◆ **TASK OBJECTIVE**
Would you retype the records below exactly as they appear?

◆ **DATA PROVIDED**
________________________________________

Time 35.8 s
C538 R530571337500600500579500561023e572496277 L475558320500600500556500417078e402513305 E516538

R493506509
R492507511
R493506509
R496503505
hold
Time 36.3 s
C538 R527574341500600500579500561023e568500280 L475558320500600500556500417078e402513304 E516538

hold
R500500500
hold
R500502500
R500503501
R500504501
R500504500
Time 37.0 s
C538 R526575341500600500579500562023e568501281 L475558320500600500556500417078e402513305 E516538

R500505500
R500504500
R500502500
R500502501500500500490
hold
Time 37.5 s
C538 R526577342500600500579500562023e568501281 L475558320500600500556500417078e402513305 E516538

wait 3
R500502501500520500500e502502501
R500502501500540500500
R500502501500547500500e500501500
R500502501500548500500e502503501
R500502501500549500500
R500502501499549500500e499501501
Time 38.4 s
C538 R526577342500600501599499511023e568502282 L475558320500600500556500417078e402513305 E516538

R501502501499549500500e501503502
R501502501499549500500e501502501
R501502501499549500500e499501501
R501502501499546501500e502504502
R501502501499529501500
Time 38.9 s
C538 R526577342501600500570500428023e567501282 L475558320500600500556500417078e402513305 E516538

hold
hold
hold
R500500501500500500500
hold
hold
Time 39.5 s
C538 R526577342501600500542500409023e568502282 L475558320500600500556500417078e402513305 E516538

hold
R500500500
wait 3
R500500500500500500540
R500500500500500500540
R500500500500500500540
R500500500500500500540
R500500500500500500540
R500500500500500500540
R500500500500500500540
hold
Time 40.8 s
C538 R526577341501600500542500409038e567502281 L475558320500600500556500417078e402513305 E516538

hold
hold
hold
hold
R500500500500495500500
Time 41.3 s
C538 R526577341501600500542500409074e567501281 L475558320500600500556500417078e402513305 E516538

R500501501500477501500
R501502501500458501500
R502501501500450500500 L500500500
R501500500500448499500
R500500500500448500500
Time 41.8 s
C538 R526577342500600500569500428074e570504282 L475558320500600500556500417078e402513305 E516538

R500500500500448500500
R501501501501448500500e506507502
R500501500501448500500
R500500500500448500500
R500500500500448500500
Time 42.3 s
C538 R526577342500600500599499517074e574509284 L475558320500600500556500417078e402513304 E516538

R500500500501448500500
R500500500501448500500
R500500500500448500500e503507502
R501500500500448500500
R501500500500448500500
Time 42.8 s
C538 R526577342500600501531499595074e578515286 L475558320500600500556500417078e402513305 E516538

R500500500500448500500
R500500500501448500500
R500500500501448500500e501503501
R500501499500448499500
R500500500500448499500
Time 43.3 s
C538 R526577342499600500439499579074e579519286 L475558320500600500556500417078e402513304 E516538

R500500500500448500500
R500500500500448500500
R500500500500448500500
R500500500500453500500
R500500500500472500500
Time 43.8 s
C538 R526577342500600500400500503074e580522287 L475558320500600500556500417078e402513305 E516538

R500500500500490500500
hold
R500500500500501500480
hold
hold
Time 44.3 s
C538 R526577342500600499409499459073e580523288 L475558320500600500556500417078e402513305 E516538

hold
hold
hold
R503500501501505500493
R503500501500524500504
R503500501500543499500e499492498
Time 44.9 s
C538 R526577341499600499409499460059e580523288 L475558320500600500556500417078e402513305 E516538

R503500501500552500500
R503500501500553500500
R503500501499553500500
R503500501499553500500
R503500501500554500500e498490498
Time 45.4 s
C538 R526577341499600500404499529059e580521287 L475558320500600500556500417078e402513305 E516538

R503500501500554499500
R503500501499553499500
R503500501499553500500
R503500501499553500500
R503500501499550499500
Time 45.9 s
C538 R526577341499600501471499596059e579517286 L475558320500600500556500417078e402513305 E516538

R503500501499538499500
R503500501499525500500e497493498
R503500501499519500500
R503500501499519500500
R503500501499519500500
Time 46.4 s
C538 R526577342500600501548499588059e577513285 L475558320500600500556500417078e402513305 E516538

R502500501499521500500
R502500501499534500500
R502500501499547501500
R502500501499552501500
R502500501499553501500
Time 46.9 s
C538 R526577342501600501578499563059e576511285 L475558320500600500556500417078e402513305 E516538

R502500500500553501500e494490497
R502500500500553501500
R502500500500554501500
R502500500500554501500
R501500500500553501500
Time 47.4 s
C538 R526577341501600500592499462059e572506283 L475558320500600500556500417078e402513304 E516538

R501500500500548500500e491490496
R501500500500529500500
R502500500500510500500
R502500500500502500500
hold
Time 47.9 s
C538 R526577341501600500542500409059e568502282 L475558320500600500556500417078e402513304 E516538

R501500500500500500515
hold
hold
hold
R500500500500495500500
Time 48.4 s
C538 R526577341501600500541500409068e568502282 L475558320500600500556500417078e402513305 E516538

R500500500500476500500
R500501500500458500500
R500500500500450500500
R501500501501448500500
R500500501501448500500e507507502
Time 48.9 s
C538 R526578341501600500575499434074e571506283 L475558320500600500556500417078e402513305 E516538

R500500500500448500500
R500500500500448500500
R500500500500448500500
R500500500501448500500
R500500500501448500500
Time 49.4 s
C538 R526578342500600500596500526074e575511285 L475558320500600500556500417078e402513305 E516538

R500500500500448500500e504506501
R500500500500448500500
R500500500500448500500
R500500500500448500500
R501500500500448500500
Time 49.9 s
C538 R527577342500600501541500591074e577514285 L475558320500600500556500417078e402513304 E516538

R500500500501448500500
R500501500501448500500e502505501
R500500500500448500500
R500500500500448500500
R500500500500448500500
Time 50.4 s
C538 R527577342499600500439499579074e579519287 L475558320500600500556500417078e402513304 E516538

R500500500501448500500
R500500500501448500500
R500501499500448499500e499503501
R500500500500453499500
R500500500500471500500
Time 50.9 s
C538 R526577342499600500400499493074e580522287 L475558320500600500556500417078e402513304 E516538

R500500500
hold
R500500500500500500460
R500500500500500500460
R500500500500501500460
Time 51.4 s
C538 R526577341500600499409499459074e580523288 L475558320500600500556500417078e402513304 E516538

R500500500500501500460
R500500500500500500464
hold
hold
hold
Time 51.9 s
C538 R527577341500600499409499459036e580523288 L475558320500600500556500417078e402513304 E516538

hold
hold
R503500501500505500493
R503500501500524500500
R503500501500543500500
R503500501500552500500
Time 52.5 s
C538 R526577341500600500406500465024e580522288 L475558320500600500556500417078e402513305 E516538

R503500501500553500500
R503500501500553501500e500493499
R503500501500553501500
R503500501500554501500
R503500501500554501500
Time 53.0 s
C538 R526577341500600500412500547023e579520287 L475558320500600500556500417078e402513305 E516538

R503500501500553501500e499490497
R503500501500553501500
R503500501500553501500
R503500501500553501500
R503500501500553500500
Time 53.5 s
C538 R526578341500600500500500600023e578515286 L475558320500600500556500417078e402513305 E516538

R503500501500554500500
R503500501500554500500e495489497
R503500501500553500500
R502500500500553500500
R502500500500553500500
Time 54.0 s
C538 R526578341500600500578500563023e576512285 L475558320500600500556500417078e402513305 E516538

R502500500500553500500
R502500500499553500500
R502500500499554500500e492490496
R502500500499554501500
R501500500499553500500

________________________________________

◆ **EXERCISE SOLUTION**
Time 35.8 s
C538 R530571337500600500579500561023e572496277 L475558320500600500556500417078e402513305 E516538

R493506509
R492507511
R493506509
R496503505
hold
Time 36.3 s
C538 R527574341500600500579500561023e568500280 L475558320500600500556500417078e402513304 E516538

hold
R500500500
hold
R500502500
R500503501
R500504501
R500504500
Time 37.0 s
C538 R526575341500600500579500562023e568501281 L475558320500600500556500417078e402513305 E516538

R500505500
R500504500
R500502500
R500502501500500500490
hold
Time 37.5 s
C538 R526577342500600500579500562023e568501281 L475558320500600500556500417078e402513305 E516538

wait 3
R500502501500520500500e502502501
R500502501500540500500
R500502501500547500500e500501500
R500502501500548500500e502503501
R500502501500549500500
R500502501499549500500e499501501
Time 38.4 s
C538 R526577342500600501599499511023e568502282 L475558320500600500556500417078e402513305 E516538

R501502501499549500500e501503502
R501502501499549500500e501502501
R501502501499549500500e499501501
R501502501499546501500e502504502
R501502501499529501500
Time 38.9 s
C538 R526577342501600500570500428023e567501282 L475558320500600500556500417078e402513305 E516538

hold
hold
hold
R500500501500500500500
hold
hold
Time 39.5 s
C538 R526577342501600500542500409023e568502282 L475558320500600500556500417078e402513305 E516538

hold
R500500500
wait 3
R500500500500500500540
R500500500500500500540
R500500500500500500540
R500500500500500500540
R500500500500500500540
R500500500500500500540
R500500500500500500540
hold
Time 40.8 s
C538 R526577341501600500542500409038e567502281 L475558320500600500556500417078e402513305 E516538

hold
hold
hold
hold
R500500500500495500500
Time 41.3 s
C538 R526577341501600500542500409074e567501281 L475558320500600500556500417078e402513305 E516538

R500501501500477501500
R501502501500458501500
R502501501500450500500 L500500500
R501500500500448499500
R500500500500448500500
Time 41.8 s
C538 R526577342500600500569500428074e570504282 L475558320500600500556500417078e402513305 E516538

R500500500500448500500
R501501501501448500500e506507502
R500501500501448500500
R500500500500448500500
R500500500500448500500
Time 42.3 s
C538 R526577342500600500599499517074e574509284 L475558320500600500556500417078e402513304 E516538

R500500500501448500500
R500500500501448500500
R500500500500448500500e503507502
R501500500500448500500
R501500500500448500500
Time 42.8 s
C538 R526577342500600501531499595074e578515286 L475558320500600500556500417078e402513305 E516538

R500500500500448500500
R500500500501448500500
R500500500501448500500e501503501
R500501499500448499500
R500500500500448499500
Time 43.3 s
C538 R526577342499600500439499579074e579519286 L475558320500600500556500417078e402513304 E516538

R500500500500448500500
R500500500500448500500
R500500500500448500500
R500500500500453500500
R500500500500472500500
Time 43.8 s
C538 R526577342500600500400500503074e580522287 L475558320500600500556500417078e402513305 E516538

R500500500500490500500
hold
R500500500500501500480
hold
hold
Time 44.3 s
C538 R526577342500600499409499459073e580523288 L475558320500600500556500417078e402513305 E516538

hold
hold
hold
R503500501501505500493
R503500501500524500504
R503500501500543499500e499492498
Time 44.9 s
C538 R526577341499600499409499460059e580523288 L475558320500600500556500417078e402513305 E516538

R503500501500552500500
R503500501500553500500
R503500501499553500500
R503500501499553500500
R503500501500554500500e498490498
Time 45.4 s
C538 R526577341499600500404499529059e580521287 L475558320500600500556500417078e402513305 E516538

R503500501500554499500
R503500501499553499500
R503500501499553500500
R503500501499553500500
R503500501499550499500
Time 45.9 s
C538 R526577341499600501471499596059e579517286 L475558320500600500556500417078e402513305 E516538

R503500501499538499500
R503500501499525500500e497493498
R503500501499519500500
R503500501499519500500
R503500501499519500500
Time 46.4 s
C538 R526577342500600501548499588059e577513285 L475558320500600500556500417078e402513305 E516538

R502500501499521500500
R502500501499534500500
R502500501499547501500
R502500501499552501500
R502500501499553501500
Time 46.9 s
C538 R526577342501600501578499563059e576511285 L475558320500600500556500417078e402513305 E516538

R502500500500553501500e494490497
R502500500500553501500
R502500500500554501500
R502500500500554501500
R501500500500553501500
Time 47.4 s
C538 R526577341501600500592499462059e572506283 L475558320500600500556500417078e402513304 E516538

R501500500500548500500e491490496
R501500500500529500500
R502500500500510500500
R502500500500502500500
hold
Time 47.9 s
C538 R526577341501600500542500409059e568502282 L475558320500600500556500417078e402513304 E516538

R501500500500500500515
hold
hold
hold
R500500500500495500500
Time 48.4 s
C538 R526577341501600500541500409068e568502282 L475558320500600500556500417078e402513305 E516538

R500500500500476500500
R500501500500458500500
R500500500500450500500
R501500501501448500500
R500500501501448500500e507507502
Time 48.9 s
C538 R526578341501600500575499434074e571506283 L475558320500600500556500417078e402513305 E516538

R500500500500448500500
R500500500500448500500
R500500500500448500500
R500500500501448500500
R500500500501448500500
Time 49.4 s
C538 R526578342500600500596500526074e575511285 L475558320500600500556500417078e402513305 E516538

R500500500500448500500e504506501
R500500500500448500500
R500500500500448500500
R500500500500448500500
R501500500500448500500
Time 49.9 s
C538 R527577342500600501541500591074e577514285 L475558320500600500556500417078e402513304 E516538

R500500500501448500500
R500501500501448500500e502505501
R500500500500448500500
R500500500500448500500
R500500500500448500500
Time 50.4 s
C538 R527577342499600500439499579074e579519287 L475558320500600500556500417078e402513304 E516538

R500500500501448500500
R500500500501448500500
R500501499500448499500e499503501
R500500500500453499500
R500500500500471500500
Time 50.9 s
C538 R526577342499600500400499493074e580522287 L475558320500600500556500417078e402513304 E516538

R500500500
hold
R500500500500500500460
R500500500500500500460
R500500500500501500460
Time 51.4 s
C538 R526577341500600499409499459074e580523288 L475558320500600500556500417078e402513304 E516538

R500500500500501500460
R500500500500500500464
hold
hold
hold
Time 51.9 s
C538 R527577341500600499409499459036e580523288 L475558320500600500556500417078e402513304 E516538

hold
hold
R503500501500505500493
R503500501500524500500
R503500501500543500500
R503500501500552500500
Time 52.5 s
C538 R526577341500600500406500465024e580522288 L475558320500600500556500417078e402513305 E516538

R503500501500553500500
R503500501500553501500e500493499
R503500501500553501500
R503500501500554501500
R503500501500554501500
Time 53.0 s
C538 R526577341500600500412500547023e579520287 L475558320500600500556500417078e402513305 E516538

R503500501500553501500e499490497
R503500501500553501500
R503500501500553501500
R503500501500553501500
R503500501500553500500
Time 53.5 s
C538 R526578341500600500500500600023e578515286 L475558320500600500556500417078e402513305 E516538

R503500501500554500500
R503500501500554500500e495489497
R503500501500553500500
R502500500500553500500
R502500500500553500500
Time 54.0 s
C538 R526578341500600500578500563023e576512285 L475558320500600500556500417078e402513305 E516538

R502500500500553500500
R502500500499553500500
R502500500499554500500e492490496
R502500500499554501500
R501500500499553500500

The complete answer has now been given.